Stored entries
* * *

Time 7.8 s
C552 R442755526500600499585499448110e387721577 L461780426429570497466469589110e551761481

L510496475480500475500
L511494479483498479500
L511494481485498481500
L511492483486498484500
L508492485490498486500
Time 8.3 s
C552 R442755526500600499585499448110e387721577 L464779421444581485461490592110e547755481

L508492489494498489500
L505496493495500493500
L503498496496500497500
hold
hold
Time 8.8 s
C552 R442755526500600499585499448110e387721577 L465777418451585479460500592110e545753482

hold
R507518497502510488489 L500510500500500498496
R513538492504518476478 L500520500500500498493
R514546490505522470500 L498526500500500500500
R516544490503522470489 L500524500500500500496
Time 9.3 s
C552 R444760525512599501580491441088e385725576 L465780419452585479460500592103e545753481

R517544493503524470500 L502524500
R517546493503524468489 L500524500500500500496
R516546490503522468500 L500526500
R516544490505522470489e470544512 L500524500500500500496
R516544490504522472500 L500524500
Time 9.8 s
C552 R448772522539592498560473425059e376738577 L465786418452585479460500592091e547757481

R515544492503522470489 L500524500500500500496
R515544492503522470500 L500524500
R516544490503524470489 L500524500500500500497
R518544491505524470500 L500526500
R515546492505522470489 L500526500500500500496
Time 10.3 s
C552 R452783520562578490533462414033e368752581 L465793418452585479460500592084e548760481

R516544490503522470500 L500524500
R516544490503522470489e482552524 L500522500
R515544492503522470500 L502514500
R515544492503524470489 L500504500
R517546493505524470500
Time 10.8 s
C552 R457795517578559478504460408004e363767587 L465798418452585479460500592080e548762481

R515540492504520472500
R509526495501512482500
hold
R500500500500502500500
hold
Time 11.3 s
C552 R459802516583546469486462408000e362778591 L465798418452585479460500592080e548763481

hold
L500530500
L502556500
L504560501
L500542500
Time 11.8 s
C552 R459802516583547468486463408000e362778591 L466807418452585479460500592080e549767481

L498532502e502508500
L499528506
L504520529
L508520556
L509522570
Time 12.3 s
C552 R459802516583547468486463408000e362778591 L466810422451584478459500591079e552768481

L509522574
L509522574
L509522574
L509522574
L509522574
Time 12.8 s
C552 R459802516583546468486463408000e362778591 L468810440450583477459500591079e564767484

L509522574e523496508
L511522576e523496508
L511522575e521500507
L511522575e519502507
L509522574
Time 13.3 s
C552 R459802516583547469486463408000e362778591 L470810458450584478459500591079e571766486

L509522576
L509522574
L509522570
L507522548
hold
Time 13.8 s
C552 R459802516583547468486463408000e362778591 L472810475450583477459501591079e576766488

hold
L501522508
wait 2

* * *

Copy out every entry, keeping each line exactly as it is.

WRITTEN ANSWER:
Time 7.8 s
C552 R442755526500600499585499448110e387721577 L461780426429570497466469589110e551761481

L510496475480500475500
L511494479483498479500
L511494481485498481500
L511492483486498484500
L508492485490498486500
Time 8.3 s
C552 R442755526500600499585499448110e387721577 L464779421444581485461490592110e547755481

L508492489494498489500
L505496493495500493500
L503498496496500497500
hold
hold
Time 8.8 s
C552 R442755526500600499585499448110e387721577 L465777418451585479460500592110e545753482

hold
R507518497502510488489 L500510500500500498496
R513538492504518476478 L500520500500500498493
R514546490505522470500 L498526500500500500500
R516544490503522470489 L500524500500500500496
Time 9.3 s
C552 R444760525512599501580491441088e385725576 L465780419452585479460500592103e545753481

R517544493503524470500 L502524500
R517546493503524468489 L500524500500500500496
R516546490503522468500 L500526500
R516544490505522470489e470544512 L500524500500500500496
R516544490504522472500 L500524500
Time 9.8 s
C552 R448772522539592498560473425059e376738577 L465786418452585479460500592091e547757481

R515544492503522470489 L500524500500500500496
R515544492503522470500 L500524500
R516544490503524470489 L500524500500500500497
R518544491505524470500 L500526500
R515546492505522470489 L500526500500500500496
Time 10.3 s
C552 R452783520562578490533462414033e368752581 L465793418452585479460500592084e548760481

R516544490503522470500 L500524500
R516544490503522470489e482552524 L500522500
R515544492503522470500 L502514500
R515544492503524470489 L500504500
R517546493505524470500
Time 10.8 s
C552 R457795517578559478504460408004e363767587 L465798418452585479460500592080e548762481

R515540492504520472500
R509526495501512482500
hold
R500500500500502500500
hold
Time 11.3 s
C552 R459802516583546469486462408000e362778591 L465798418452585479460500592080e548763481

hold
L500530500
L502556500
L504560501
L500542500
Time 11.8 s
C552 R459802516583547468486463408000e362778591 L466807418452585479460500592080e549767481

L498532502e502508500
L499528506
L504520529
L508520556
L509522570
Time 12.3 s
C552 R459802516583547468486463408000e362778591 L466810422451584478459500591079e552768481

L509522574
L509522574
L509522574
L509522574
L509522574
Time 12.8 s
C552 R459802516583546468486463408000e362778591 L468810440450583477459500591079e564767484

L509522574e523496508
L511522576e523496508
L511522575e521500507
L511522575e519502507
L509522574
Time 13.3 s
C552 R459802516583547469486463408000e362778591 L470810458450584478459500591079e571766486

L509522576
L509522574
L509522570
L507522548
hold
Time 13.8 s
C552 R459802516583547468486463408000e362778591 L472810475450583477459501591079e576766488

hold
L501522508
wait 2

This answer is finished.